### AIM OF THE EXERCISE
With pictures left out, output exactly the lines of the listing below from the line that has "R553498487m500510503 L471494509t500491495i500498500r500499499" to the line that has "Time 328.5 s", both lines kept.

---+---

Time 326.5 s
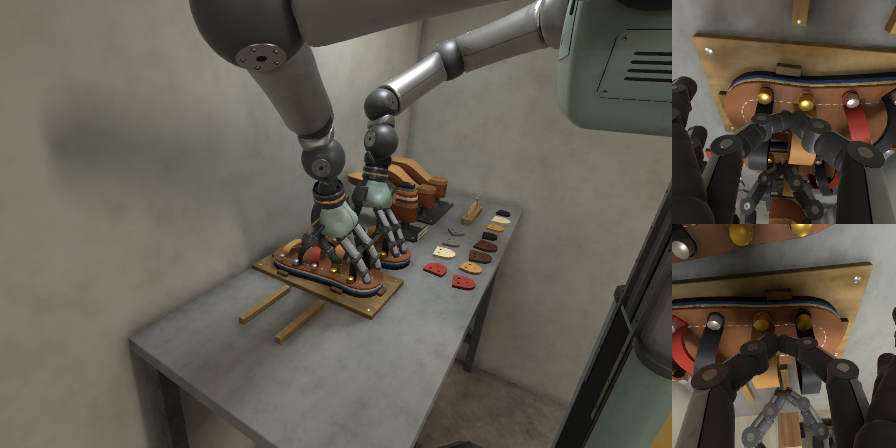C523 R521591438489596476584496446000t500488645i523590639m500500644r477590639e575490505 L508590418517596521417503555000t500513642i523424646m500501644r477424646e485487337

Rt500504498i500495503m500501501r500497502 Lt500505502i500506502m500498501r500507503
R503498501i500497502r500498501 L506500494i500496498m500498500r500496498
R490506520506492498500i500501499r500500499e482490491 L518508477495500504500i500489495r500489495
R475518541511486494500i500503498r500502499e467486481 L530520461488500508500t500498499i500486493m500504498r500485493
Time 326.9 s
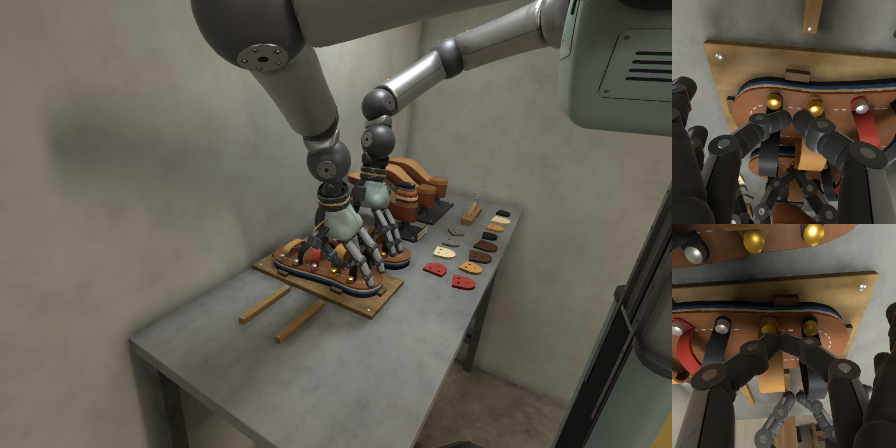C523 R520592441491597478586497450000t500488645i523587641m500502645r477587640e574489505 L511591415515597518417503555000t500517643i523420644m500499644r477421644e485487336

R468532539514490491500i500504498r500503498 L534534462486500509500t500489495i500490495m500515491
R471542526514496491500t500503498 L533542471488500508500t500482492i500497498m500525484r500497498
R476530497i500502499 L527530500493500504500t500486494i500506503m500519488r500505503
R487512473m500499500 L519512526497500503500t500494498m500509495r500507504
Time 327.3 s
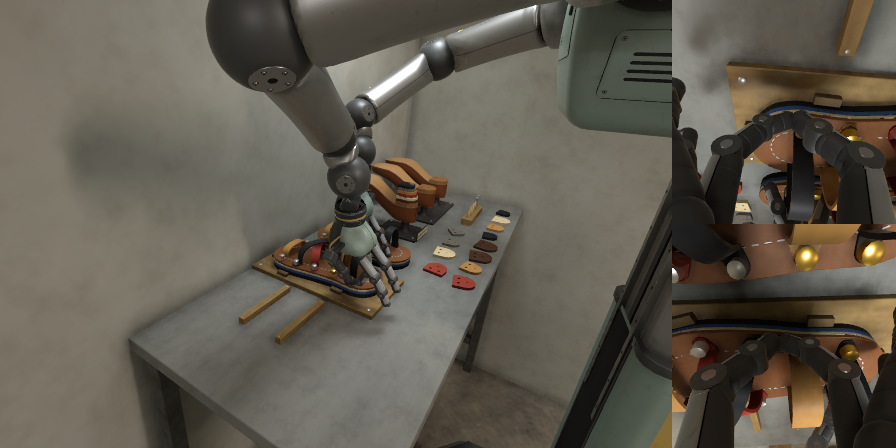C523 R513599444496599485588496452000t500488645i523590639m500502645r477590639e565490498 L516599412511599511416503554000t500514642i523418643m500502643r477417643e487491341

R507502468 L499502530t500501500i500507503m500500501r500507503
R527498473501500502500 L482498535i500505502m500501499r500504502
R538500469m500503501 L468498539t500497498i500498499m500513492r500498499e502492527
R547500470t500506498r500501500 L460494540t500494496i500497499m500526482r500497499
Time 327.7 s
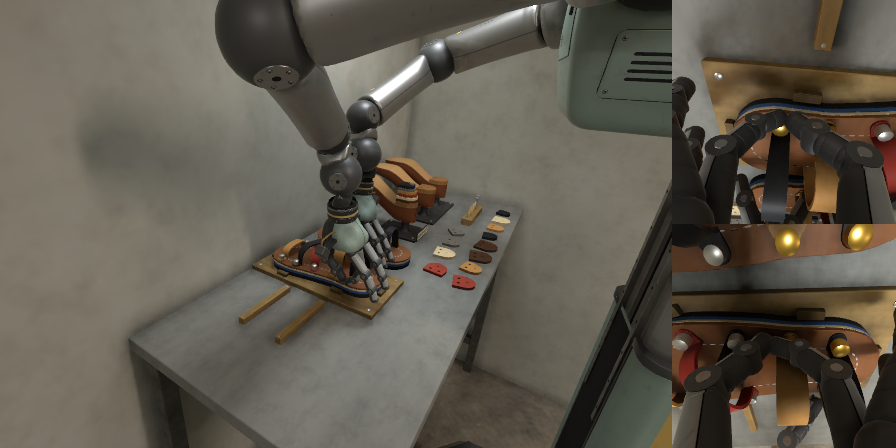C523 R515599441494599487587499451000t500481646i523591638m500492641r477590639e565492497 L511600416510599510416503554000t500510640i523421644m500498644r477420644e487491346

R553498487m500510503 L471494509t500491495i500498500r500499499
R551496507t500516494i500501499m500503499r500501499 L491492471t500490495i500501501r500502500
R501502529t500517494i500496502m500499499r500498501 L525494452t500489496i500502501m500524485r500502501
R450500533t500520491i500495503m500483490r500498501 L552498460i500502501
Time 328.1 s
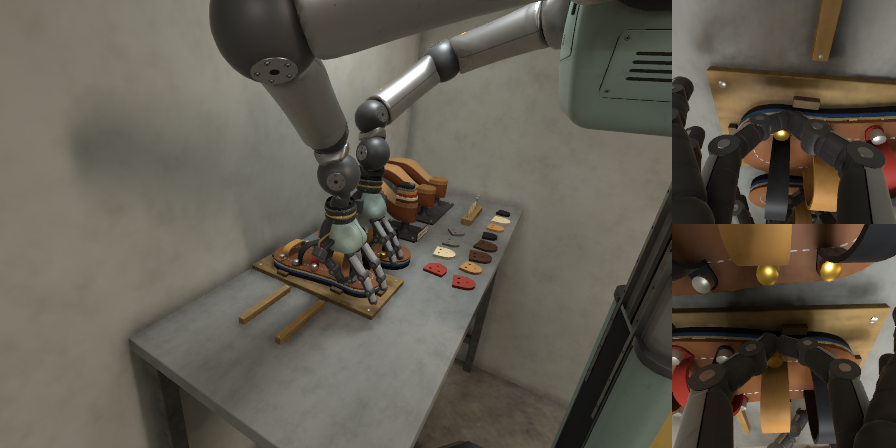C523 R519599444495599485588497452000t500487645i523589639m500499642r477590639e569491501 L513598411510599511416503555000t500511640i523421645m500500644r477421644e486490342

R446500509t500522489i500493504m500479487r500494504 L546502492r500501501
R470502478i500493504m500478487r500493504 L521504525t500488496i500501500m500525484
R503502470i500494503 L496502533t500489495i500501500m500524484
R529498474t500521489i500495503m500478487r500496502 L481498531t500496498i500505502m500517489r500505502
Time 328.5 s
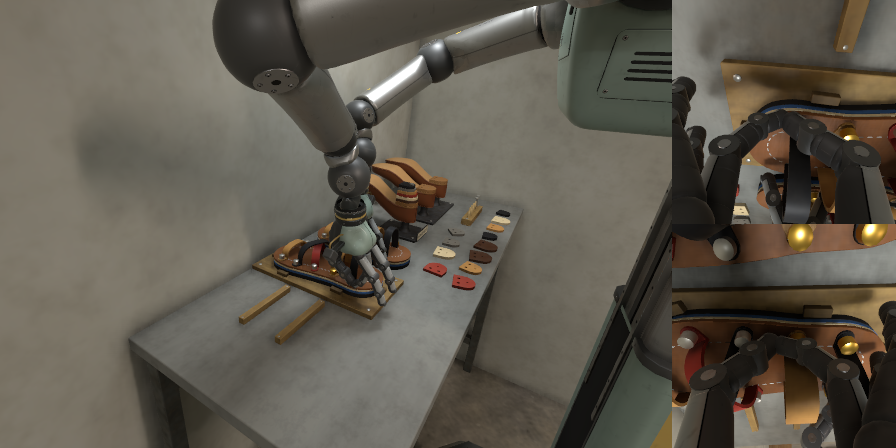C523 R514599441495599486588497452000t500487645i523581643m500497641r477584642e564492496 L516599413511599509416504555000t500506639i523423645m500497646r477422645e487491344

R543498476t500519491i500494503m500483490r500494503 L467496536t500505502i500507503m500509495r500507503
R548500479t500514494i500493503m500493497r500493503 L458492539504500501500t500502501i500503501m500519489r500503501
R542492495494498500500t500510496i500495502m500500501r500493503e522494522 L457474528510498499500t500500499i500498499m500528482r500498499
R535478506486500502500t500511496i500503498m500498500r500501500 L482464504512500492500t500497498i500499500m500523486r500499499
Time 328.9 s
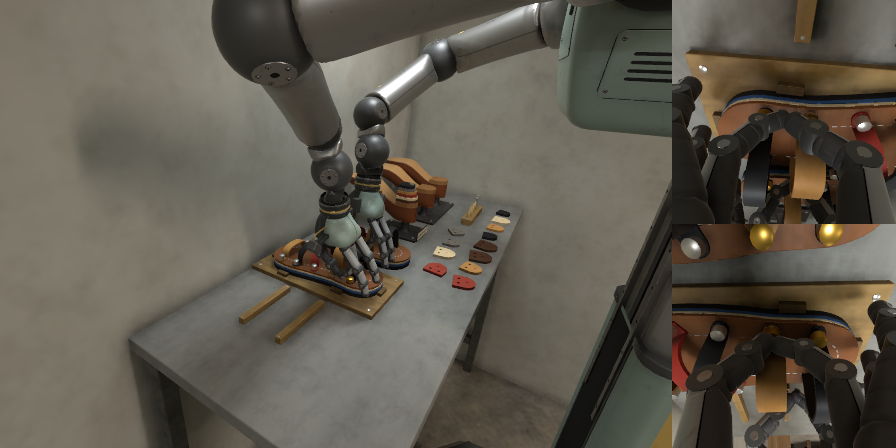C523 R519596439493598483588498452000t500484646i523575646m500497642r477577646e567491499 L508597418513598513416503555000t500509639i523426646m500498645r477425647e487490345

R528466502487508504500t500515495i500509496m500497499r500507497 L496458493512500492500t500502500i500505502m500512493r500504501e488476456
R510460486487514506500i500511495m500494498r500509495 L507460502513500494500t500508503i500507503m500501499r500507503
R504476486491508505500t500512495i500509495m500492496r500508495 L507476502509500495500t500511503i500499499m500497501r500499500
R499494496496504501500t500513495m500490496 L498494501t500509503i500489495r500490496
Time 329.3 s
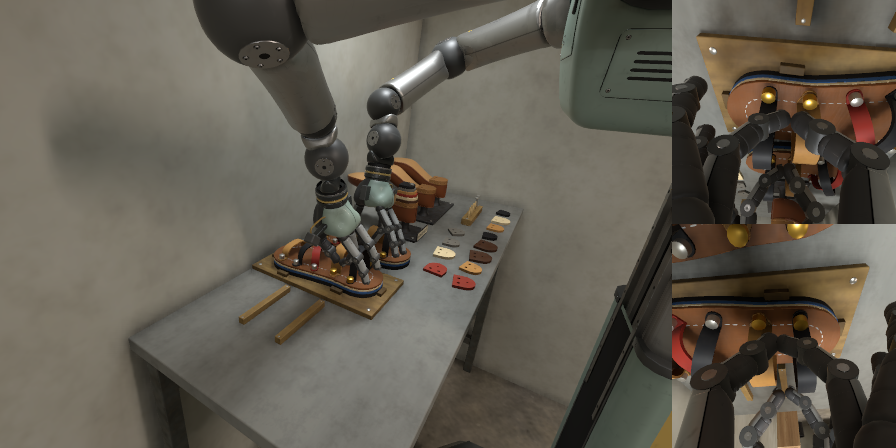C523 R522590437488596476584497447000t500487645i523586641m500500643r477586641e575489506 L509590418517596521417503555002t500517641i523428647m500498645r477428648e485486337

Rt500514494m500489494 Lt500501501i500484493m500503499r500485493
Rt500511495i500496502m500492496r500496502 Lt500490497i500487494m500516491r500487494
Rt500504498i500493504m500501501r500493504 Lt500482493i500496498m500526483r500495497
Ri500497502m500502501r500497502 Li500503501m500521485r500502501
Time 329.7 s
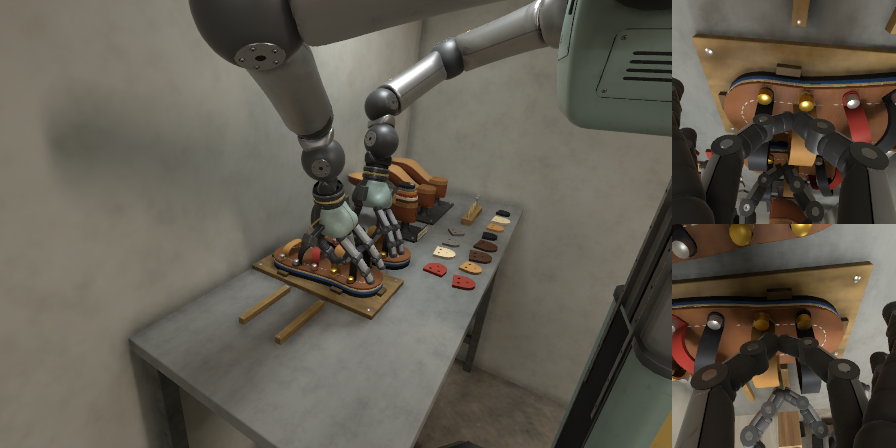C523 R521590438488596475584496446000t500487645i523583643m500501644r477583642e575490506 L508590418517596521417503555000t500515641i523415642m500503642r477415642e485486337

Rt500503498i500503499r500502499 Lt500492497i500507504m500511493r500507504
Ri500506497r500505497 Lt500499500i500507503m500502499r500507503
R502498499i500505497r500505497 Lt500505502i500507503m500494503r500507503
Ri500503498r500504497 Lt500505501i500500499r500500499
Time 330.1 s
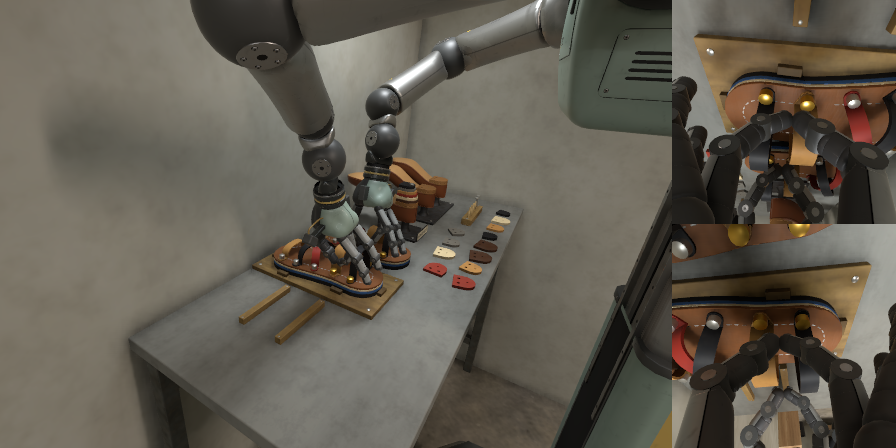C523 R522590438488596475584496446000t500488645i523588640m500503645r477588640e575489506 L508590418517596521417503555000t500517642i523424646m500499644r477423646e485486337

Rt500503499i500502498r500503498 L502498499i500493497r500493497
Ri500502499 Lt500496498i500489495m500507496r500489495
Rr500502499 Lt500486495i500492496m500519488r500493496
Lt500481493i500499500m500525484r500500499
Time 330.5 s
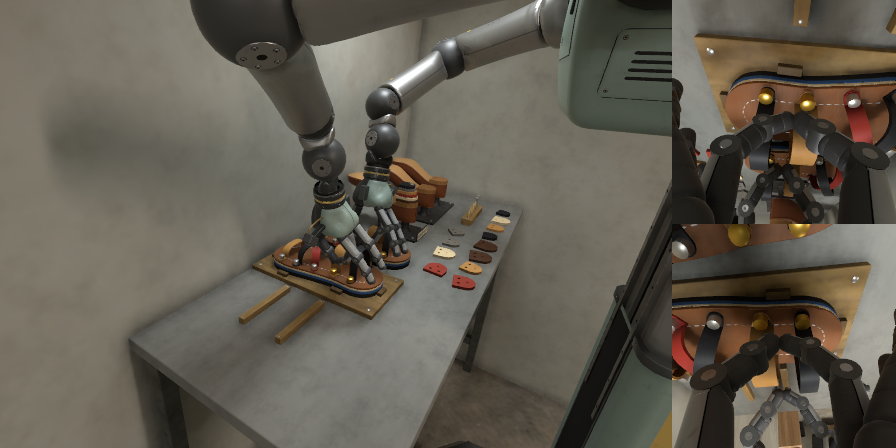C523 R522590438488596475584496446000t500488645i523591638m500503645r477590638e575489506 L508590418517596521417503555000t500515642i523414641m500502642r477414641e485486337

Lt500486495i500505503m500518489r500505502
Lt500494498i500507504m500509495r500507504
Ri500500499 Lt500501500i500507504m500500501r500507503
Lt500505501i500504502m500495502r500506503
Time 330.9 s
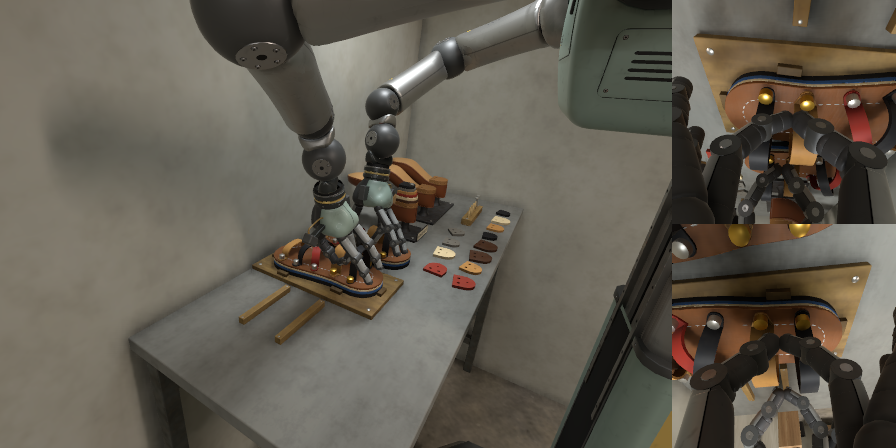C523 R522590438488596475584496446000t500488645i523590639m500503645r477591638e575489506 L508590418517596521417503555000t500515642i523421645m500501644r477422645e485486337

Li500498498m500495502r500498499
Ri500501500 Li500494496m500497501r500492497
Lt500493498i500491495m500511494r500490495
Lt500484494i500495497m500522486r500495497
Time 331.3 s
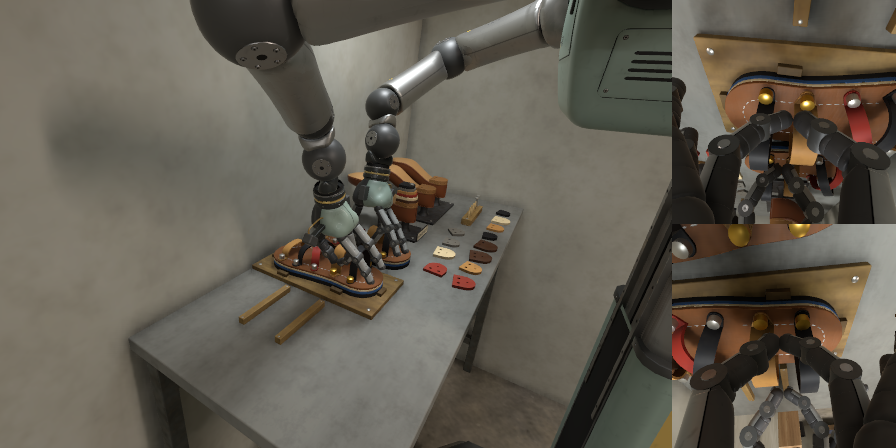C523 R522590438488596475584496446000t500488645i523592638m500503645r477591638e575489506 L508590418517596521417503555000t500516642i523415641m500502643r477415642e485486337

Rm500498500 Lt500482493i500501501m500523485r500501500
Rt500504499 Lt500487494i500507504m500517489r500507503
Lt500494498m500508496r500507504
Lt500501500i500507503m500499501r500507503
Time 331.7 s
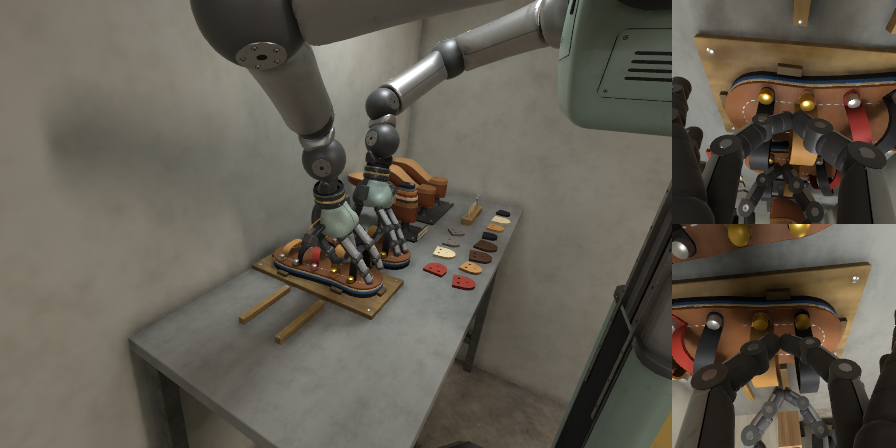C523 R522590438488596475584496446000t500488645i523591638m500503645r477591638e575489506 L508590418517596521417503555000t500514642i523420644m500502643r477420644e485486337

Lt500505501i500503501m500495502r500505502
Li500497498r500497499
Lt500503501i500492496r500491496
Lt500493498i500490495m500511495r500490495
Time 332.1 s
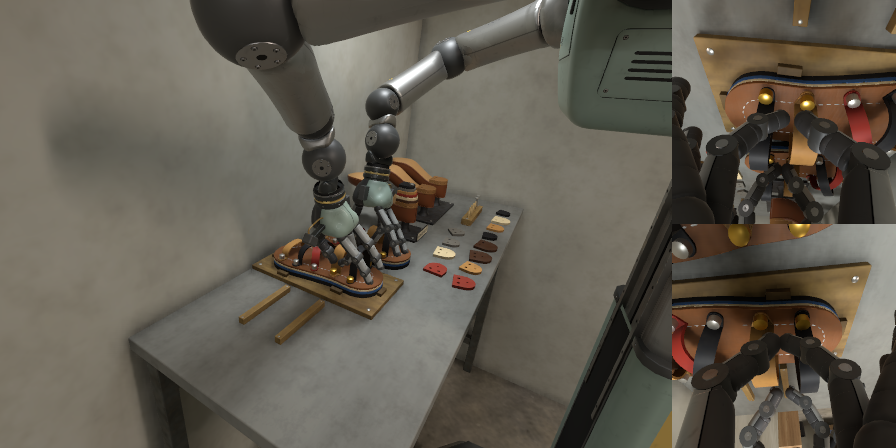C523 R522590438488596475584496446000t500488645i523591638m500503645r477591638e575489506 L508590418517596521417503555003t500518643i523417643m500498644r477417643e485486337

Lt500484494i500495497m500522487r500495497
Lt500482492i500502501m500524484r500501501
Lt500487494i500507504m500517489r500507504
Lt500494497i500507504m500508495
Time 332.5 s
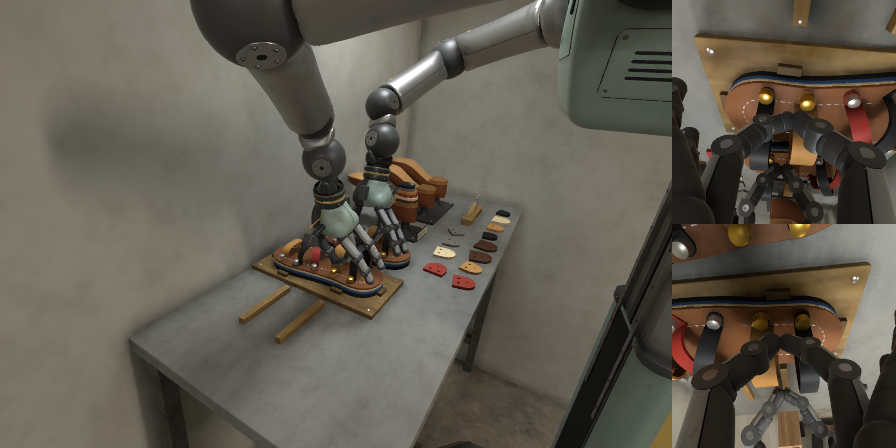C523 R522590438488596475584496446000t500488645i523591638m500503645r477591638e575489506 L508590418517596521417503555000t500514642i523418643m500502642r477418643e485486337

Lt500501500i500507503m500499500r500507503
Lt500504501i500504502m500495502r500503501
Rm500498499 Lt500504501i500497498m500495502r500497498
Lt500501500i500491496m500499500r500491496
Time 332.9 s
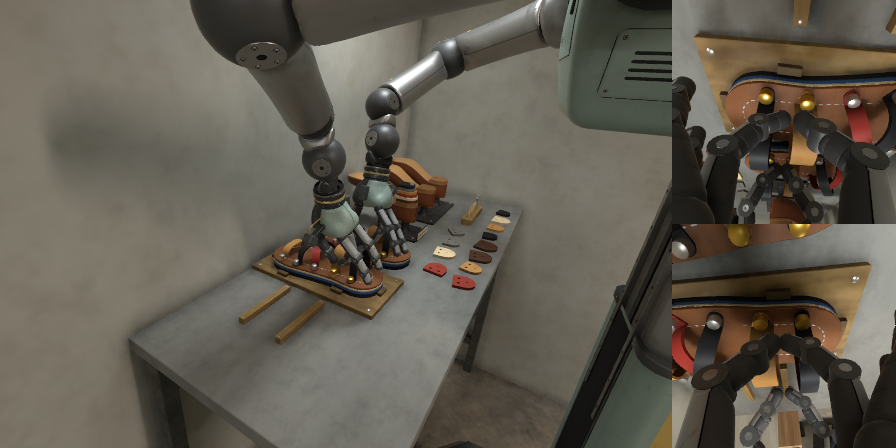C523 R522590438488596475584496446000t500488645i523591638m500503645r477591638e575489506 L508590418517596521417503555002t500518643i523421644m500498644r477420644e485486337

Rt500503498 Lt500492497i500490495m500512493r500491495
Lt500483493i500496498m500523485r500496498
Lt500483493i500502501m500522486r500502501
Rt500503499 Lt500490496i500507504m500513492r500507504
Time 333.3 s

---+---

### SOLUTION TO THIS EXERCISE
R553498487m500510503 L471494509t500491495i500498500r500499499
R551496507t500516494i500501499m500503499r500501499 L491492471t500490495i500501501r500502500
R501502529t500517494i500496502m500499499r500498501 L525494452t500489496i500502501m500524485r500502501
R450500533t500520491i500495503m500483490r500498501 L552498460i500502501
Time 328.1 s
C523 R519599444495599485588497452000t500487645i523589639m500499642r477590639e569491501 L513598411510599511416503555000t500511640i523421645m500500644r477421644e486490342

R446500509t500522489i500493504m500479487r500494504 L546502492r500501501
R470502478i500493504m500478487r500493504 L521504525t500488496i500501500m500525484
R503502470i500494503 L496502533t500489495i500501500m500524484
R529498474t500521489i500495503m500478487r500496502 L481498531t500496498i500505502m500517489r500505502
Time 328.5 s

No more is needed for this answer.